PET with 11C-flumazenil (FMZ) is a newer technique that has shown much promise. GABA is the most important inhibitory neurotransmitter. Flumazenil specifically binds to GABA receptors, which are decreased in mesial temporal sclerosis. Early studies have shown 11C-FMZ abnormalities to be better localized than 18F-FDG abnormalities,21 so this technique may prove particularly useful in cases in which MRI is negative.
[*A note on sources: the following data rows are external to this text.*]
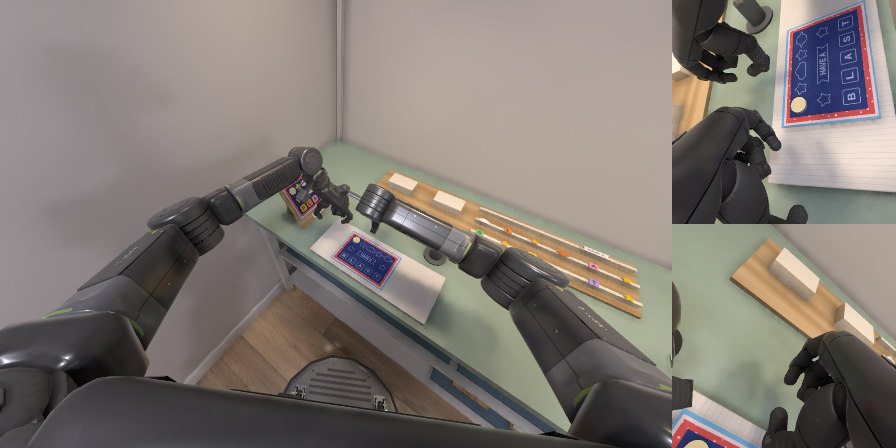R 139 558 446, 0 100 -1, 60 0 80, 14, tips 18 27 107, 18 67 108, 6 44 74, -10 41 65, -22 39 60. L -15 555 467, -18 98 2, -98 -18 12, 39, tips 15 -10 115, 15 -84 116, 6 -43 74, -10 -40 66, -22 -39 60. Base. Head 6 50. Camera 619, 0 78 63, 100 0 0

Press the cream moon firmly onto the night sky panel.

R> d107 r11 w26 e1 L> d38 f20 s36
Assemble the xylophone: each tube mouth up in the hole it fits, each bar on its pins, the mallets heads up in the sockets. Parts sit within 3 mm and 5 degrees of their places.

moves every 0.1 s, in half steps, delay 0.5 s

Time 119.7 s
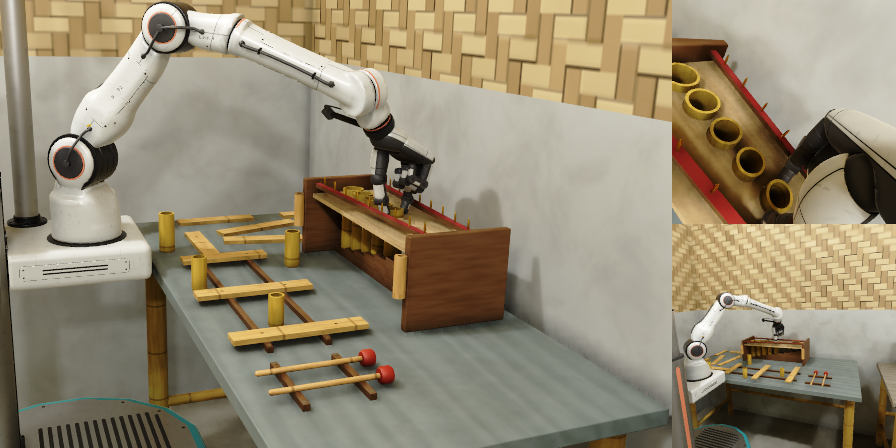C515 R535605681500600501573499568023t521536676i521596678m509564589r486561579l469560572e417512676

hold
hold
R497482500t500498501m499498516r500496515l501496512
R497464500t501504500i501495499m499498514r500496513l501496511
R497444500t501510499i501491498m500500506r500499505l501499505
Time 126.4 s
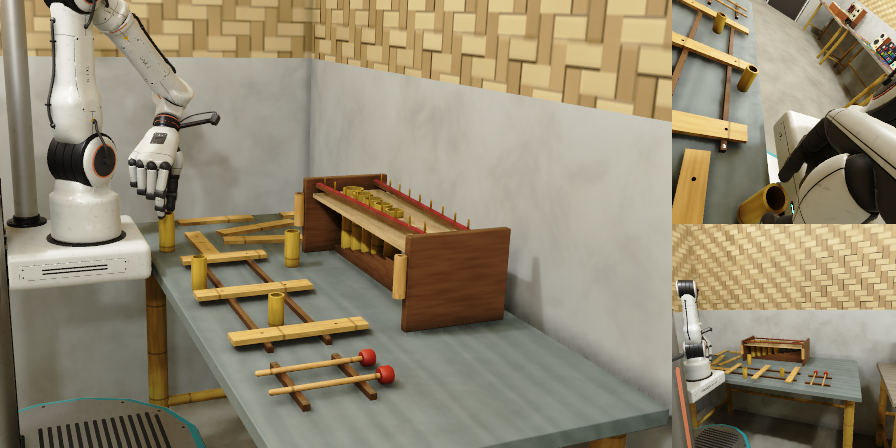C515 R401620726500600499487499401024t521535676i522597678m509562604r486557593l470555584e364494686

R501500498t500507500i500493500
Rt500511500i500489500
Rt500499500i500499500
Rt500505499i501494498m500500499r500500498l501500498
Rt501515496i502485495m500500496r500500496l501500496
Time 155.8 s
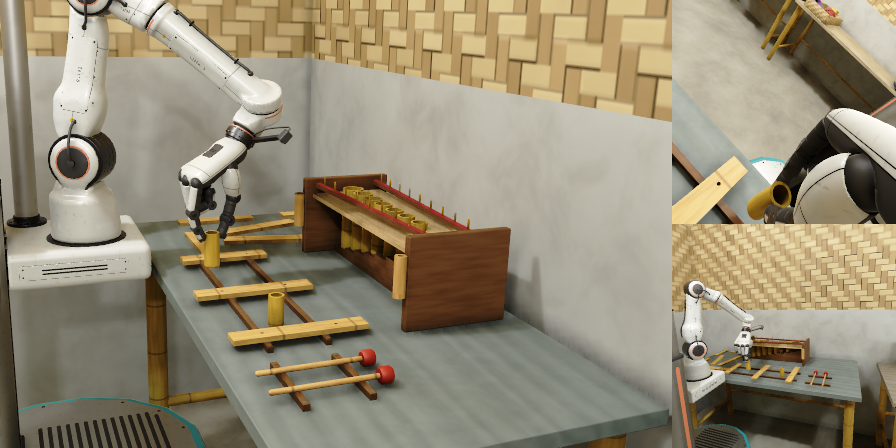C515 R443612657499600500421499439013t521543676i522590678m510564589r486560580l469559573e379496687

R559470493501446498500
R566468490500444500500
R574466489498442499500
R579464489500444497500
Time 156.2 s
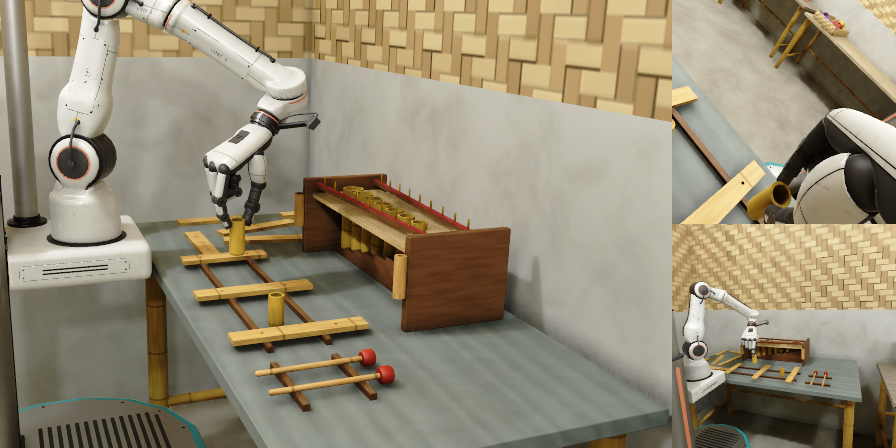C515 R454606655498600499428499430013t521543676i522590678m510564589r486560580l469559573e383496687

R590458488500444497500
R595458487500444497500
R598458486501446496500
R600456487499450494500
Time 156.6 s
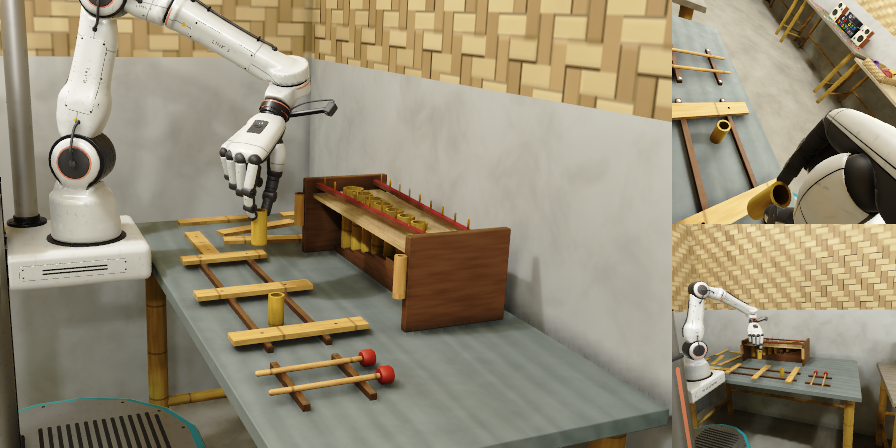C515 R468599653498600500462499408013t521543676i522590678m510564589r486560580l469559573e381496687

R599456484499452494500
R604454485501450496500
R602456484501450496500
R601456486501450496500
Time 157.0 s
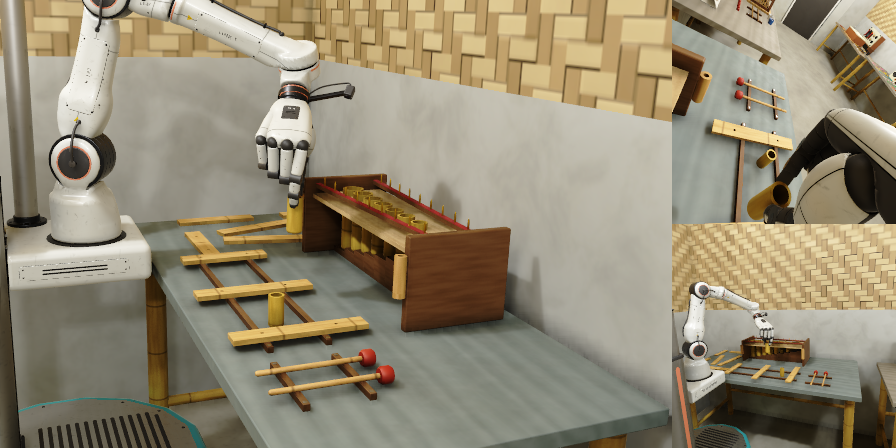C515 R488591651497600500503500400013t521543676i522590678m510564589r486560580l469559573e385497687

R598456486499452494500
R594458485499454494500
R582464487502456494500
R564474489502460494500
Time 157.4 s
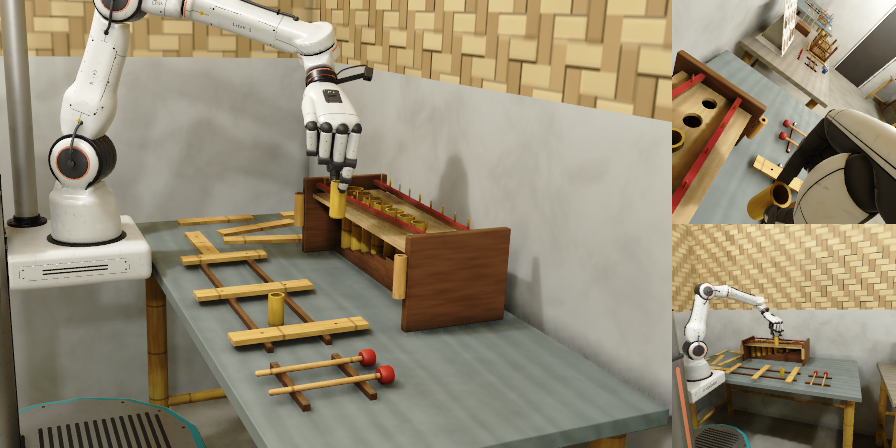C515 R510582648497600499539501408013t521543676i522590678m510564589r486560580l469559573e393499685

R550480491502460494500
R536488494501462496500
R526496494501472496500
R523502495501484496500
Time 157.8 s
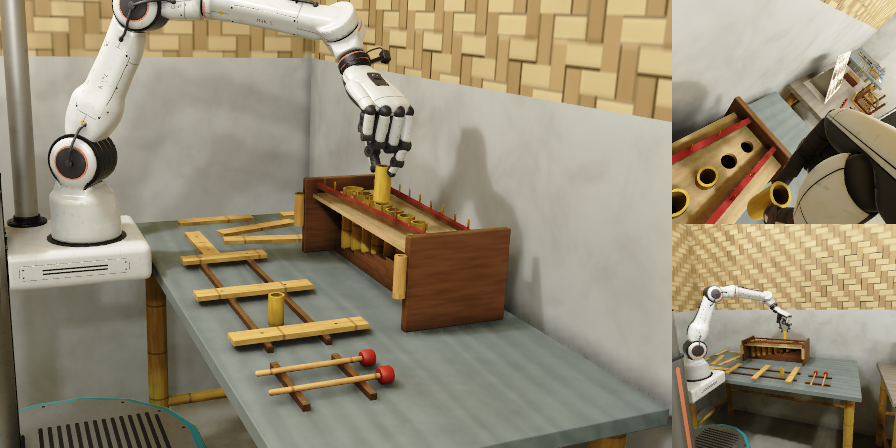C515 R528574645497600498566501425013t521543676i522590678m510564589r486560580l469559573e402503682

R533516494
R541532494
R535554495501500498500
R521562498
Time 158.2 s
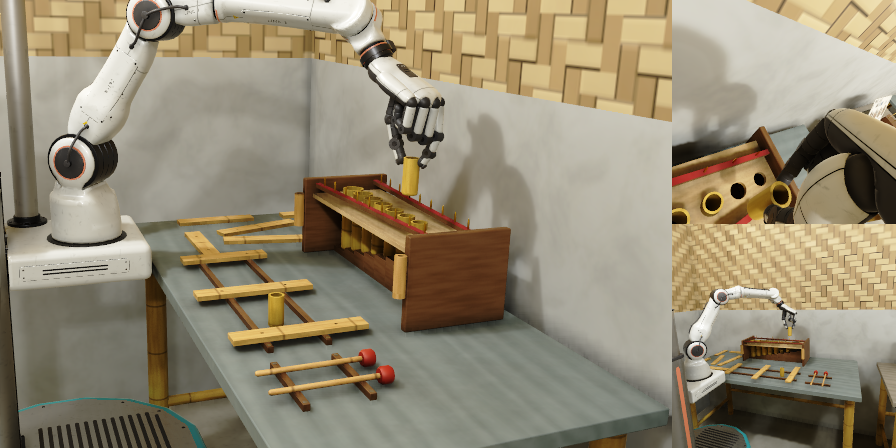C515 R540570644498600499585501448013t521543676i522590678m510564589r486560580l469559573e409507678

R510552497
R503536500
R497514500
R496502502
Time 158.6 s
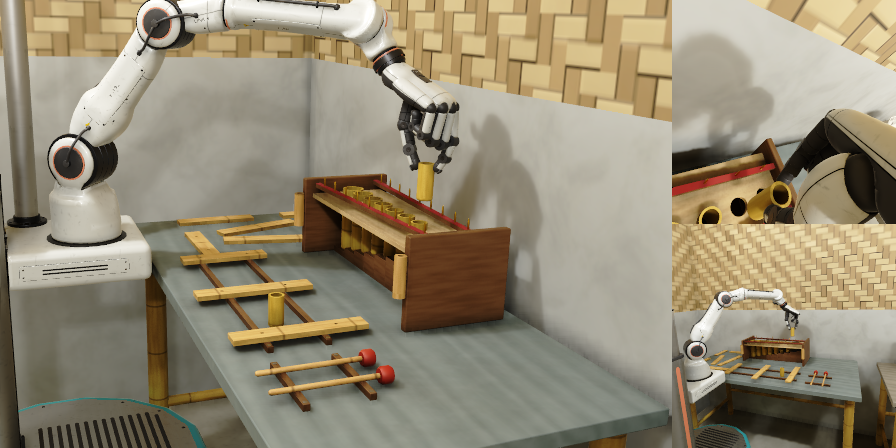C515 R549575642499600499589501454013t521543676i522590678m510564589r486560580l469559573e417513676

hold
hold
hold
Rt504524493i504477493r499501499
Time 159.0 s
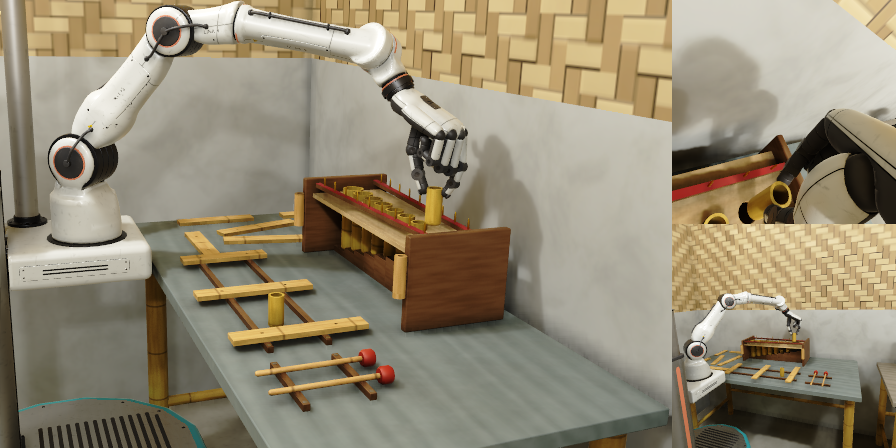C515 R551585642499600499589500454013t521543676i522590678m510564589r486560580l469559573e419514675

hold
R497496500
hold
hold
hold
Single-photon emission CT (SPECT) and subtraction ictal-interictal SPECT co-registered to MRI (SISCOM) have been used. In epileptic patients, SPECT may be used to evaluate brain perfusion and to map regional cerebral blood flow (rCBF). SPECT can be performed using a number of different radiopharmaceuticals. The study acquires data in three dimensions, after which cross-sectional images can be generated in any plane by using filtered back-projection. Interictal SPECT characteristically demonstrates hypoperfusion in the epileptogenic region but has low sensitivity and specificity. Ictal SPECT demonstrates hyperperfusion in the epileptogenic region and has a very high sensitivity. The injection can be performed ictally, during the actual seizure, because the tracer is localized very quickly after injection. The actual imaging (data acquisition) can then be delayed up to 4 hours postictally, because the tracer remains localized at the original uptake site for long periods. This makes ictal SPECT far more feasible than ictal PET. Achieving an ictal injection, however, can be logistically challenging and requires a dedicated setup. SISCOM provides better localization than either ictal SPECT alone or qualitative comparison of ictal to interictal SPECT. This technique may be especially useful for patients in whom MRI is either negative or demonstrates diffuse or multifocal abnormalities.